Monday, Jan. 13, 1958
20th Century City
To the troubled movie business, 20th Century-Fox last week had good news to report. Ten-month earnings in 1957 rose to $2.44 a share v. .$1.83 for the same period of 1956.
President Spyros Skouras also an nounced a plan that he hopes will make a big chunk of money for Fox in the future.Fox plans to convert a large part of its wide-open, 284-acre West Los Angeles production lot into a "Century City" with more than a score of skyscrapers and apartment towers. The project would eventually cost $300 million, bring a net income of as much as $36 million a year.
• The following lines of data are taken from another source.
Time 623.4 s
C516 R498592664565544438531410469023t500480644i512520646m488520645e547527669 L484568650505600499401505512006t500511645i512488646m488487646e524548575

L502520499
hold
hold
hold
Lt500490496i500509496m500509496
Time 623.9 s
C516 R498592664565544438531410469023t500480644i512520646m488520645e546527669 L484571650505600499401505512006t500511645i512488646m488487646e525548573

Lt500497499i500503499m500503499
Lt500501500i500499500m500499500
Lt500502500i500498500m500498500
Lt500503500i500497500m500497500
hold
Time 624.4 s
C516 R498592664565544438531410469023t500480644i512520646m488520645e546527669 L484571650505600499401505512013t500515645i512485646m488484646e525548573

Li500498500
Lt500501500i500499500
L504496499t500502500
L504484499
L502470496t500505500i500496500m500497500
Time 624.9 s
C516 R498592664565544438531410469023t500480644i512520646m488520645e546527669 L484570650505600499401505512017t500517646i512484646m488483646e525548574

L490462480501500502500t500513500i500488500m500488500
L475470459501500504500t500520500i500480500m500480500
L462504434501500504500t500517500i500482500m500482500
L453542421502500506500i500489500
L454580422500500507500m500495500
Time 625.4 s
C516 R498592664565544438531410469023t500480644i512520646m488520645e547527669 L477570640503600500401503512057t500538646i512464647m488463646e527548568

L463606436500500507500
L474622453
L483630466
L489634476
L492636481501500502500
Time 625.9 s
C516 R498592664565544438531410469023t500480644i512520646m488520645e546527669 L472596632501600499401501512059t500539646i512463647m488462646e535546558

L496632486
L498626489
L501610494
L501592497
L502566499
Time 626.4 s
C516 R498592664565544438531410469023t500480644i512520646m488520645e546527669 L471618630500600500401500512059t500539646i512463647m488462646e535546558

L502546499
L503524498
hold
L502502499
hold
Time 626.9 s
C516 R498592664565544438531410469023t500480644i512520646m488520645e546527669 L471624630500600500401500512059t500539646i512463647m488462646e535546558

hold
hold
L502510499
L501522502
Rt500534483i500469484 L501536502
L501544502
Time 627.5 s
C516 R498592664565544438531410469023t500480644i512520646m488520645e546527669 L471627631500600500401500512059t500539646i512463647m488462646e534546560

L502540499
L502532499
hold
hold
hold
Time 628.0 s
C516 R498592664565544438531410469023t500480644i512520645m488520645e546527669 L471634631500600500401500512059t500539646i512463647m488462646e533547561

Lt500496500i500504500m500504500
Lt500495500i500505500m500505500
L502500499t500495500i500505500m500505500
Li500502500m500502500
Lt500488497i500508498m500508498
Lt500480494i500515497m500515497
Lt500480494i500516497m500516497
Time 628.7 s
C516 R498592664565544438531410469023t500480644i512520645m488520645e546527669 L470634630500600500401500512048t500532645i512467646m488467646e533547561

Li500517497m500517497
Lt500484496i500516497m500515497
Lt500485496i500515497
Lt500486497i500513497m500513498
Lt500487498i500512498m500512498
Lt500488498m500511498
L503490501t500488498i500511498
Cowboys & Oil. Fox intends either to build up the whole area through its Fox Realty Corp. or to develop 25% of it and sell off the rest to another developer for a capital gain. The moviemaker, which has still to raise the cash for the project, has started to dicker with at least five "interested" insurance companies, and one is considering putting up $50 million. Fox's lot--half of which it bought from oldtime Film Cowboys Tom Mix and Buck Jones, who used it to stable their horses--is the largest piece of underdeveloped real estate in a city that is rapidly running out of space. Quietly for the past year, Fox has been drawing up plans to exploit the plot. Architect Welton Becket's models call for Fox to shrink its moviemaking operations into 79 acres on the southwest part of the property, build a $15 million structure to house all its offices and indoor stages. (For outdoor shooting, Fox has a 2,300-acre ranch, 25 miles away in the Malibu district.) Fox will continue to let Universal Consolidated Oil Co., which is pumping crude from underground stations that cannot be seen at street level, and which has paid more than $500,000 in royalties to Fox since the lot's first deep well was brought in late in 1955, drill for oil.
Reaching for the Skies. Within a year, on the east side of the property, Fox expects to break ground for the first of 18 apartment towers of 20 stories each, another 20 apartments of six or seven stories each and 21 garden apartments. The complex is to have 40 swimming pools, twelve tennis courts and almost three parking spaces per apartment. Rentals: $75 to $110 per room a month, with some large apartments (five bedrooms, two servants' rooms) running to $1,700 a month.
On the north side of the property, along bustling Santa Monica Boulevard, will rise seven air-conditioned office buildings (including one of 30 stories--far taller than anything now standing in Los Angeles--and three of 22 stories). Near them will spring up an 1 8-story, 1,000-room hotel, a six-story motion-picture arts center with adjoining 4,000-seat auditorium, a series of shops and department stores. Cutting a swath through the whole development will be a 175-ft.-wide concourse almost a mile long, with a centerway of statuary, fountains and subtropical plants.